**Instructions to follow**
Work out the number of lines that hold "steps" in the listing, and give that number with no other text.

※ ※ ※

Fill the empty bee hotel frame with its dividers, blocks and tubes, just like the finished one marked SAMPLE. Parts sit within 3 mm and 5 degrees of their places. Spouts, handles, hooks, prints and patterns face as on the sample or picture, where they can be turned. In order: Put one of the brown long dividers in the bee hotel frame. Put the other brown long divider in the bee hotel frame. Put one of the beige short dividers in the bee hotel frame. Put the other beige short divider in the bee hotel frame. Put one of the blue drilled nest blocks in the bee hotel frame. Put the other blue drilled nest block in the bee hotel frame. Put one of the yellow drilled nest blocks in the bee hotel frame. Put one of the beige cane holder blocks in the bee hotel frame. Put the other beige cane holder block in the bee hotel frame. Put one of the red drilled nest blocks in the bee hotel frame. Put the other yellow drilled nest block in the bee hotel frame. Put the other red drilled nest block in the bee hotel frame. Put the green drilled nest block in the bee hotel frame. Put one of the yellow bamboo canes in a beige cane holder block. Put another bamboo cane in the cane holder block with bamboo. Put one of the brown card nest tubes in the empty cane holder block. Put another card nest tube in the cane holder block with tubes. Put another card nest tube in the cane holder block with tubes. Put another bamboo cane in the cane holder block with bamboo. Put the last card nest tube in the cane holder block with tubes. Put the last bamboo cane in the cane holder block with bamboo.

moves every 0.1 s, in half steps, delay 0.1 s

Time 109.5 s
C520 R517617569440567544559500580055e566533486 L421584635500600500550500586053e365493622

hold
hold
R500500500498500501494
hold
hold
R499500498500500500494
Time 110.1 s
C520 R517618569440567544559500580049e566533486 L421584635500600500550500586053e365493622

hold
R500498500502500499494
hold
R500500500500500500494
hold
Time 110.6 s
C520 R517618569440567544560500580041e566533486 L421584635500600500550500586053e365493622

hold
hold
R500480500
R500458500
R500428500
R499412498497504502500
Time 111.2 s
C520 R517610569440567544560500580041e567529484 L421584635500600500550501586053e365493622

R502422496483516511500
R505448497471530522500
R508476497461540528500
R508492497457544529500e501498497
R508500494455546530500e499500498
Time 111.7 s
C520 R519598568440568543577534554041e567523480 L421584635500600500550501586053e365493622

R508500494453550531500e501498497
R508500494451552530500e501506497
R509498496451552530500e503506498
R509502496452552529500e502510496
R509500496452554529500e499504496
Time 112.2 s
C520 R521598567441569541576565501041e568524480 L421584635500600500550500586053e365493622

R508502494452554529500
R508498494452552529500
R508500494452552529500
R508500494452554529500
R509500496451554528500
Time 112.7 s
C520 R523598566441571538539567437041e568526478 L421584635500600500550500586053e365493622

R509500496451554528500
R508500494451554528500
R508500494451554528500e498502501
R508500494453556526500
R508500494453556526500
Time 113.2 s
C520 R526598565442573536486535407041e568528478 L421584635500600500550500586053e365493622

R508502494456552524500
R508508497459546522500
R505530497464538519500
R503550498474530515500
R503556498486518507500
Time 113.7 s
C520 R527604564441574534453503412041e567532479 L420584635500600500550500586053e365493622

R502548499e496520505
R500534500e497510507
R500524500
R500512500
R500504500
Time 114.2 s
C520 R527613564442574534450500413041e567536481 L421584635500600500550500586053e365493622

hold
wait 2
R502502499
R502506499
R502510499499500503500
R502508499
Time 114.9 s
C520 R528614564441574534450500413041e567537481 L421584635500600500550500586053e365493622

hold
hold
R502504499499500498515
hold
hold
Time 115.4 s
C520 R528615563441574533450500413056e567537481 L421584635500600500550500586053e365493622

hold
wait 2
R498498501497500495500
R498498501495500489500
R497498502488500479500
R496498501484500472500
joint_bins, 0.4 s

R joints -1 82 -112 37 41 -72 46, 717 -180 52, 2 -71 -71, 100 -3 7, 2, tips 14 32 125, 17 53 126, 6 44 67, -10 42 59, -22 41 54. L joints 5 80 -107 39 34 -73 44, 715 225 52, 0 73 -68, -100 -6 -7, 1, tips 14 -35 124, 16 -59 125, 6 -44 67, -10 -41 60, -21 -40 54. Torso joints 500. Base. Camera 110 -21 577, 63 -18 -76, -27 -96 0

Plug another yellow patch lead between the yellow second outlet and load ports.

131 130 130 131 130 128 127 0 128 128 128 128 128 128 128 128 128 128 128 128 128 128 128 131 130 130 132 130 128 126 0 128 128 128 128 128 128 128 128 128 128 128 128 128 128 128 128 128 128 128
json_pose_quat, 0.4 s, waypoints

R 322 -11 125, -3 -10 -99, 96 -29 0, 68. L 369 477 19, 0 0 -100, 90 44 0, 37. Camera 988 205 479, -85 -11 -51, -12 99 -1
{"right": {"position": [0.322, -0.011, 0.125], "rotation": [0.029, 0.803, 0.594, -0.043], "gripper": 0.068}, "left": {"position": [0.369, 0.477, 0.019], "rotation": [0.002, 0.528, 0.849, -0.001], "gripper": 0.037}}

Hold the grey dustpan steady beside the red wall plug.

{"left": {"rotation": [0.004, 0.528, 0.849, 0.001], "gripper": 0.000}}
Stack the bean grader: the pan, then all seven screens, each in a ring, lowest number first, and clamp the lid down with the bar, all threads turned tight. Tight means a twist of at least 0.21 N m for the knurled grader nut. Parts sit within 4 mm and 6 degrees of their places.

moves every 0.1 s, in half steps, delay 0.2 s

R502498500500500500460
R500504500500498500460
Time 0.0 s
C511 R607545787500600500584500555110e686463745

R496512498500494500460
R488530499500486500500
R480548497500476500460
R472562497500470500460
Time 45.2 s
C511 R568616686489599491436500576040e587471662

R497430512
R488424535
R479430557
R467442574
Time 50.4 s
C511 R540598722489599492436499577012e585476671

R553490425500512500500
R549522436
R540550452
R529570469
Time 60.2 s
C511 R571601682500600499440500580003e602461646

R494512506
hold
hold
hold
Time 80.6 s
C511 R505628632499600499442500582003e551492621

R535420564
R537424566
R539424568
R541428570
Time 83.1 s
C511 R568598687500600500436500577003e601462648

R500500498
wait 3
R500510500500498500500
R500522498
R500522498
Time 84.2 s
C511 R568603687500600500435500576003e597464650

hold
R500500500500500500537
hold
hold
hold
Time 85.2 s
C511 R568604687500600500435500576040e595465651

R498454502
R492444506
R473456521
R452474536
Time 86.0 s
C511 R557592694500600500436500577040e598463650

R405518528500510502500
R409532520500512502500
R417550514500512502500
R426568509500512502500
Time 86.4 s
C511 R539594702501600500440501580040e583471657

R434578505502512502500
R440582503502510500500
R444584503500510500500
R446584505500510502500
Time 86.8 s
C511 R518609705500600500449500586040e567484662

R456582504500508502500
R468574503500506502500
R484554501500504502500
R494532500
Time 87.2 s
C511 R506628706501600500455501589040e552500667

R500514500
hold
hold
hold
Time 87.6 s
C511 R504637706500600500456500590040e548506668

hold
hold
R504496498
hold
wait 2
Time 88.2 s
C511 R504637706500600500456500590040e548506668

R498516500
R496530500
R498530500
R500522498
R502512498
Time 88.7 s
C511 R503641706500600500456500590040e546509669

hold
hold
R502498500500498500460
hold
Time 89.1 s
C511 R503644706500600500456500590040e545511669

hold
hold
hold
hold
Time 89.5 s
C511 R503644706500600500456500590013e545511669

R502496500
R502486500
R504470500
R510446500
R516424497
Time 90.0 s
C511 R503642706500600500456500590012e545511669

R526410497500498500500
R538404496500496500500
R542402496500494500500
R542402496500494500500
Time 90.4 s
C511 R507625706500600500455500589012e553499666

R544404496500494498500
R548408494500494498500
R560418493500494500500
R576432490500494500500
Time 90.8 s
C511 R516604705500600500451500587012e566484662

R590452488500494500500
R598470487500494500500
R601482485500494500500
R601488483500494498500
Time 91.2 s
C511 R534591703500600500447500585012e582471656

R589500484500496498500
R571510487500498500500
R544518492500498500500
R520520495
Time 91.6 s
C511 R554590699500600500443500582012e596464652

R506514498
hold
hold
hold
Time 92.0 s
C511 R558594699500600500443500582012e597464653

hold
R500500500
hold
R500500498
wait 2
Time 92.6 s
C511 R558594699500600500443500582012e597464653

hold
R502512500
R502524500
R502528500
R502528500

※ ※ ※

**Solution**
2